|
Shahab mehmandoust |
at Oct 31, 2008 at 10:04 pm
|
⇧ |
| |
Currently, I'm just researching so I'm just playing with the idea of
streaming log data into the HDFS.
I'm confused about: "...all you need is a Hadoop install. Your production
node doesn't need to be a
datanode." If my production node is *not* a dataNode then how can I do
"hadoop dfs put?"
I was under the impression that when I install HDFS on a cluster each node
in the cluster is a dataNode.
Shahab
On Fri, Oct 31, 2008 at 1:46 PM, Norbert Burger wrote:What are you using to "stream logs into the HDFS"?

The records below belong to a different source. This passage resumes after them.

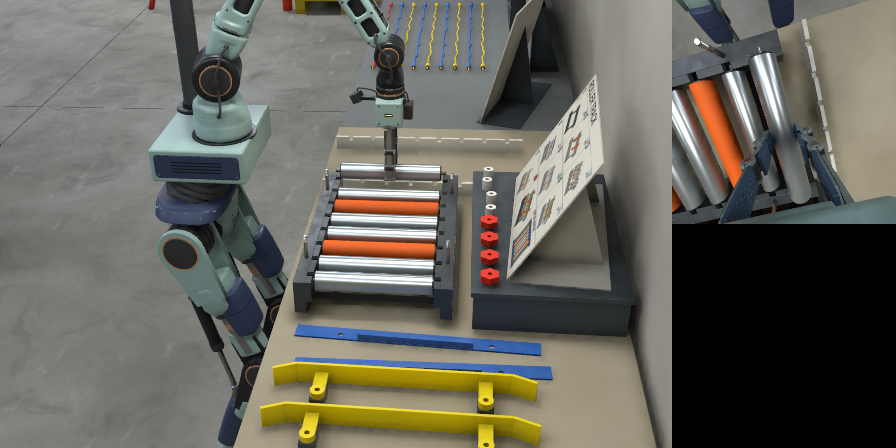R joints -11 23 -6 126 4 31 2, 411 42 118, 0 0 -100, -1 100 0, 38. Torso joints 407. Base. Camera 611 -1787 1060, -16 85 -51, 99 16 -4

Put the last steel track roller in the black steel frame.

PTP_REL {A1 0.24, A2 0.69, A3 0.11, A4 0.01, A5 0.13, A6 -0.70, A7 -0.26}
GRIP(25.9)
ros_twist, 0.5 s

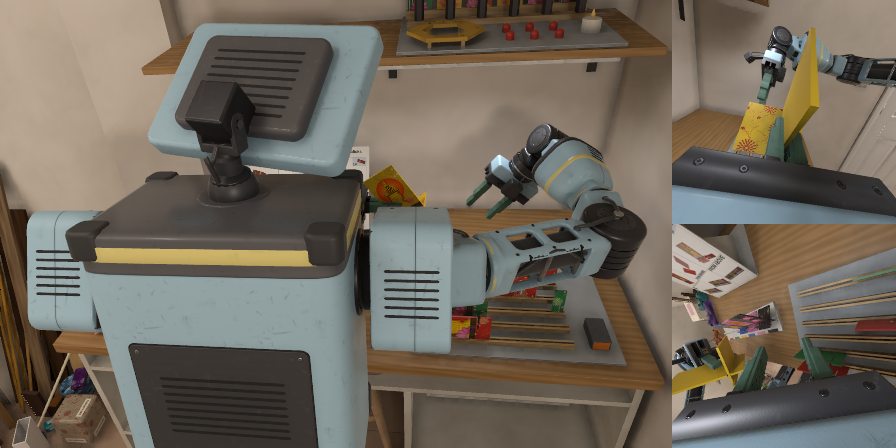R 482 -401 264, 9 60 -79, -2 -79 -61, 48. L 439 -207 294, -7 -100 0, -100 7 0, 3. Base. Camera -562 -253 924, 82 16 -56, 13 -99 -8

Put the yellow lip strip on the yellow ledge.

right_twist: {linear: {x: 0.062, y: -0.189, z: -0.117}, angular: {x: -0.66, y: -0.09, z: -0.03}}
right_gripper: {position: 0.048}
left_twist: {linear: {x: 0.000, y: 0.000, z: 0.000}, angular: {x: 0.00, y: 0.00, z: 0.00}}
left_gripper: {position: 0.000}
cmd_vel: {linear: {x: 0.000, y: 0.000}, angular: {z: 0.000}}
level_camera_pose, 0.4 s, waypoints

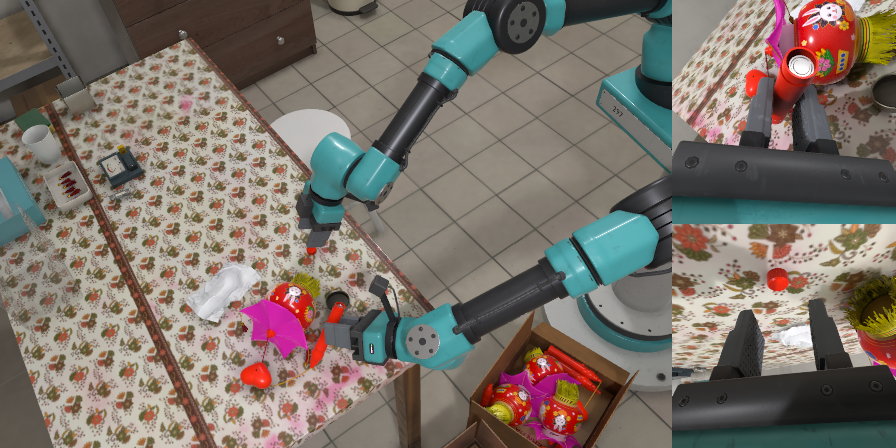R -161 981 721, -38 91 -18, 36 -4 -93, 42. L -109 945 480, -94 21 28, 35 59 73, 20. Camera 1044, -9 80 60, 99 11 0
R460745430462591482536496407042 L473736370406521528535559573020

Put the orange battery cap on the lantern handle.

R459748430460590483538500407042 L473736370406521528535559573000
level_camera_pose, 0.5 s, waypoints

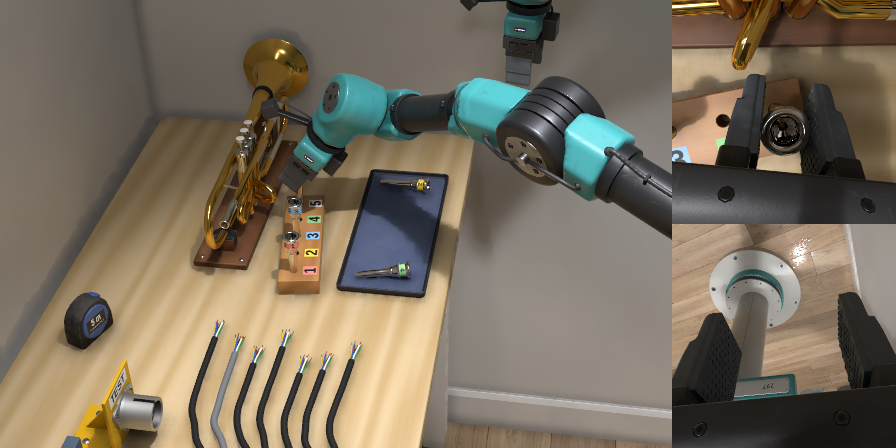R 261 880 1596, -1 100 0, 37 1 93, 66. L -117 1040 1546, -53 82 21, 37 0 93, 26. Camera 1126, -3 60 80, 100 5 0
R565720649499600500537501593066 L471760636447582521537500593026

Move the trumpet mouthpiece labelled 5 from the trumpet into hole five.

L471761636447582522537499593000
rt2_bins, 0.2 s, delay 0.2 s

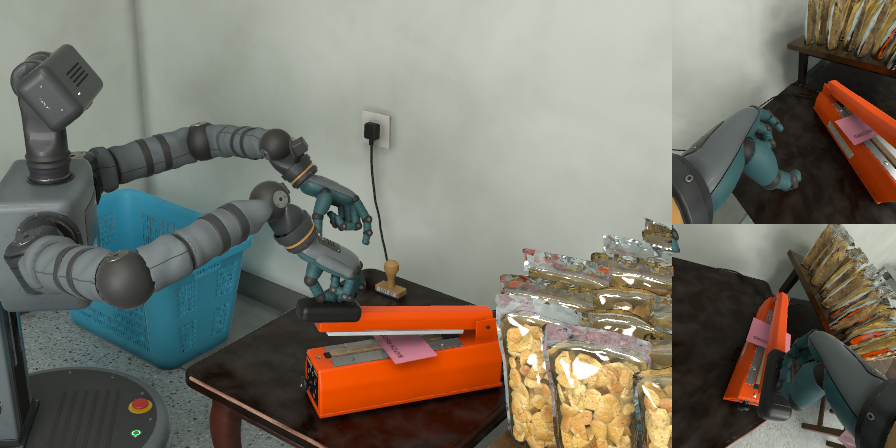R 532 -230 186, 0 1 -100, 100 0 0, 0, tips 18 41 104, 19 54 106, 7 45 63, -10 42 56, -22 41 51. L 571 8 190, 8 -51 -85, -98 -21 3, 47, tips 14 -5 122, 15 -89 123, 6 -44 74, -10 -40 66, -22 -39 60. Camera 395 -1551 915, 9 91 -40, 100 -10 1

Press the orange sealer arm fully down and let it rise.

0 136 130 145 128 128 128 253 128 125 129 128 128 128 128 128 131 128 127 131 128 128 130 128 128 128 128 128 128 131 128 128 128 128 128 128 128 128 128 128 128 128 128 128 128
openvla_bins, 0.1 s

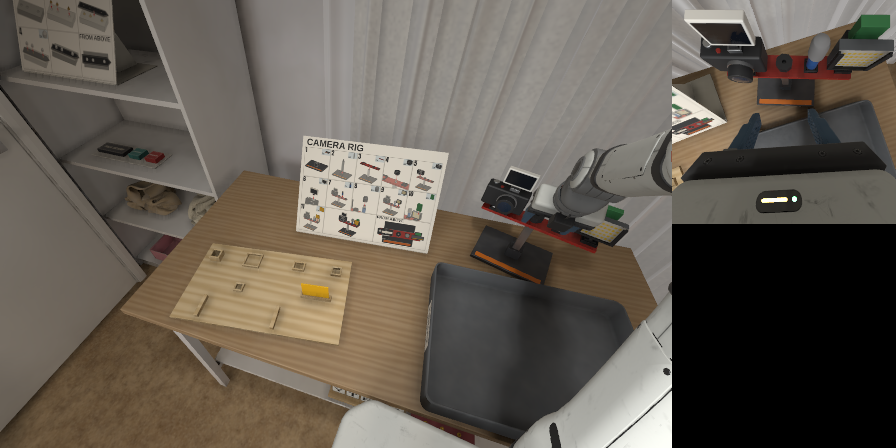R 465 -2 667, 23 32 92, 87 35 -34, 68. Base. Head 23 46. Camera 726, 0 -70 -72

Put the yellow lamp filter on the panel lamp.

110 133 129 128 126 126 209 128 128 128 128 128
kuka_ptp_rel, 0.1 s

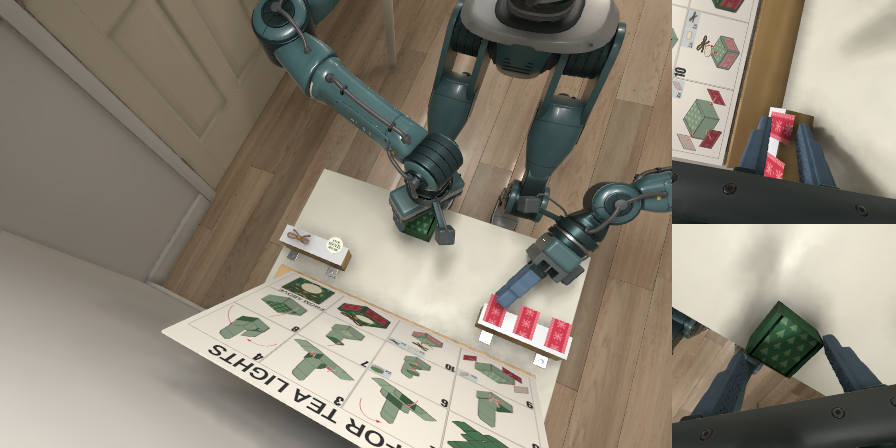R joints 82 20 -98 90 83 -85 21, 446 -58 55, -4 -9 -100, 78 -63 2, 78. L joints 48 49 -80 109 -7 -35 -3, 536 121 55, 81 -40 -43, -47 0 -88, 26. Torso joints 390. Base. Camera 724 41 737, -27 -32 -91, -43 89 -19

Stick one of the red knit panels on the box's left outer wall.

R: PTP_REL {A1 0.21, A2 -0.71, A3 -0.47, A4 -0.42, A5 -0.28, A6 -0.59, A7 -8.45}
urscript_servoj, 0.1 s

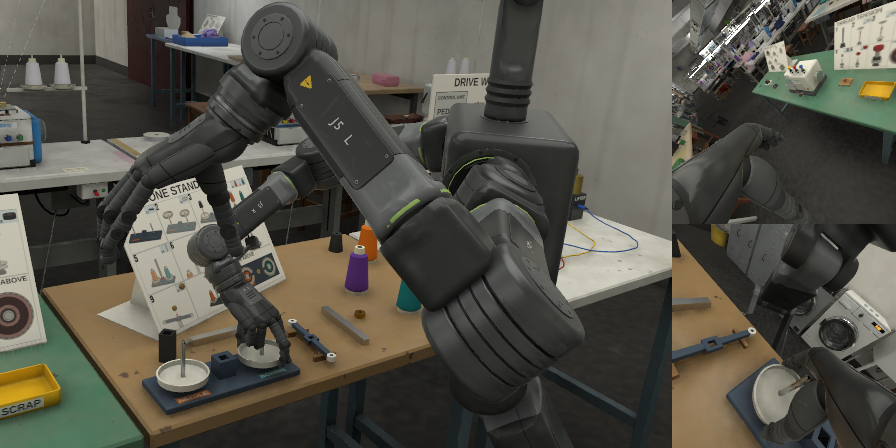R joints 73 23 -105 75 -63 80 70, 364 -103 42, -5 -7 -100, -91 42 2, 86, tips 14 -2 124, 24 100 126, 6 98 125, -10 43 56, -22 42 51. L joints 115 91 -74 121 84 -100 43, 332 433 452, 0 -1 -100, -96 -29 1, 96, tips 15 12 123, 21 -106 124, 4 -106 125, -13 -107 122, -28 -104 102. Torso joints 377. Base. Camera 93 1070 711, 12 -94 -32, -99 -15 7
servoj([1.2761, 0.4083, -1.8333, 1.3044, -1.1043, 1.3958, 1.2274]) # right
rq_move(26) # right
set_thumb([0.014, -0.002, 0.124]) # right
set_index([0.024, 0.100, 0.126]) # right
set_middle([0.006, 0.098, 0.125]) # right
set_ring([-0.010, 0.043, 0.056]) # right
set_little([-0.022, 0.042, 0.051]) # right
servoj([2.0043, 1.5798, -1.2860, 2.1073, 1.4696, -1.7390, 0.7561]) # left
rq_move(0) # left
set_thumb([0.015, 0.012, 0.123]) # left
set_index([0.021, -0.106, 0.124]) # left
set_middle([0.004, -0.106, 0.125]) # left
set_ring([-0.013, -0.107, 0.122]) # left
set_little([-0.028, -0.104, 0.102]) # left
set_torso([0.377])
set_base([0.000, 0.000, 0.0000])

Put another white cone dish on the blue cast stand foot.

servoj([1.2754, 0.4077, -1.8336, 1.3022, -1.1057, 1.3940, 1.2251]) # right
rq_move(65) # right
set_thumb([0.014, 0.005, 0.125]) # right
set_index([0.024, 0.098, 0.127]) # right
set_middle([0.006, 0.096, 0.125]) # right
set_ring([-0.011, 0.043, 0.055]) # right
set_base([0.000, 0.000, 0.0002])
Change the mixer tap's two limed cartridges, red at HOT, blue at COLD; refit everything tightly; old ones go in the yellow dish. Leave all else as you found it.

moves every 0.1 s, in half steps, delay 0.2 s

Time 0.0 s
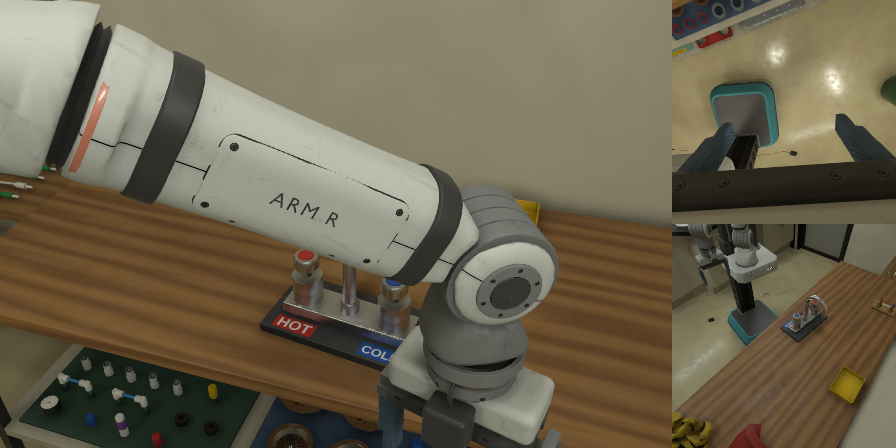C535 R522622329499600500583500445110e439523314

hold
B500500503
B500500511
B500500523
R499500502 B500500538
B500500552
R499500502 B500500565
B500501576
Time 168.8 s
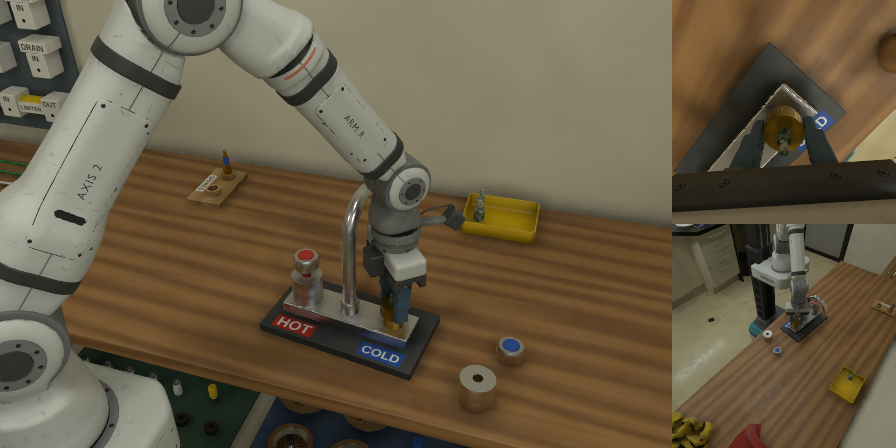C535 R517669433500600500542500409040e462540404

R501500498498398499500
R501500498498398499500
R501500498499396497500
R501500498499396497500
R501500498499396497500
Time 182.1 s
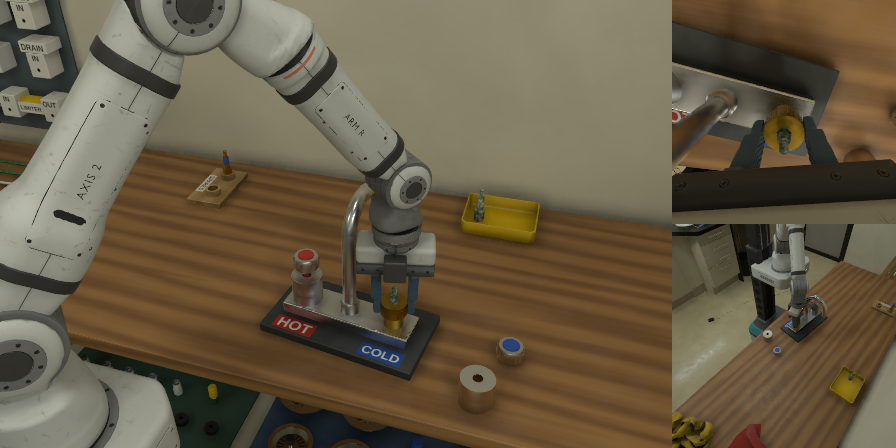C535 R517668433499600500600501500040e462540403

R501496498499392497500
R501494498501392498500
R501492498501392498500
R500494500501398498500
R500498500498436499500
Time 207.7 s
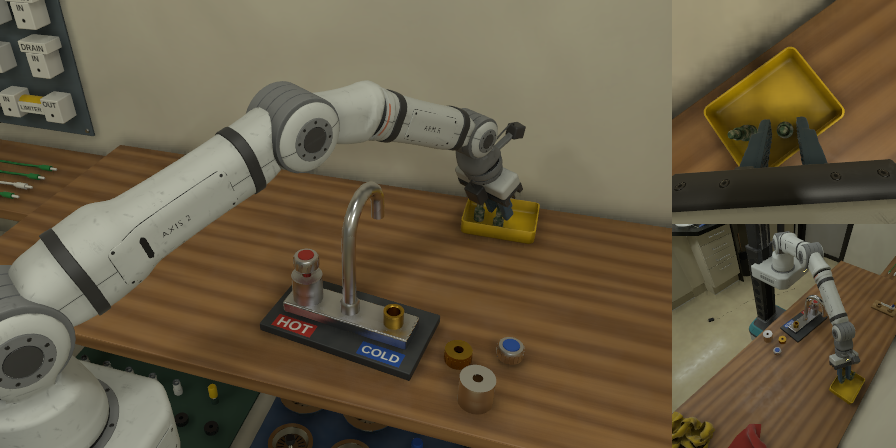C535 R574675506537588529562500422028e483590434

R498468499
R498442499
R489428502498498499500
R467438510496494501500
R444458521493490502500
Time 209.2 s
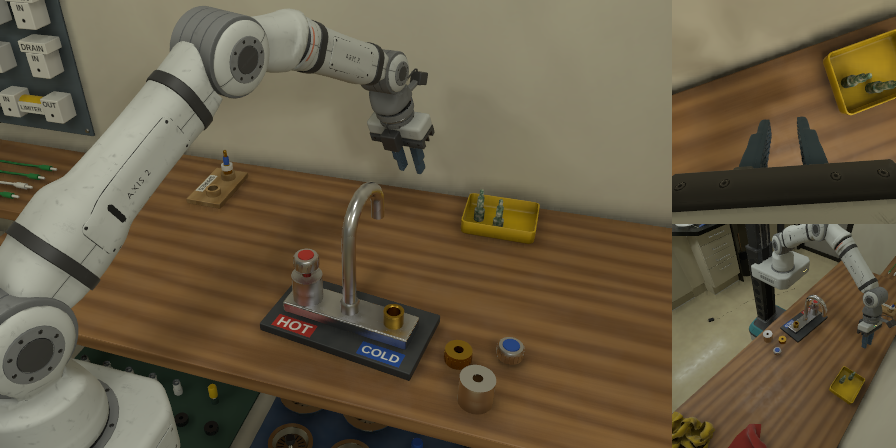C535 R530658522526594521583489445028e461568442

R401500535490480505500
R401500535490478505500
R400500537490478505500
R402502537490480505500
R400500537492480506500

If the command-line tools (ie., "hadoop dfs put") work for you, then all
you
need is a Hadoop install. Your production node doesn't need to be a
datanode.
On Fri, Oct 31, 2008 at 2:35 PM, shahab mehmandoust <shahab53@gmail.com
wrote:
I want to stream data from logs into the HDFS in production but I do NOT
want my production machine to be apart of the computation cluster. The
reason I want to do it in this way is to take advantage of HDFS without
putting computation load on my production machine. Is this possible*?*
Furthermore, is this unnecessary because the computation would not put a
significant load on my production box (obviously depends on the
map/reduce
implementation but I'm asking in general)*?*
I should note that our prod machine hosts our core web application and
database (saving up for another box :-).
Thanks,
Shahab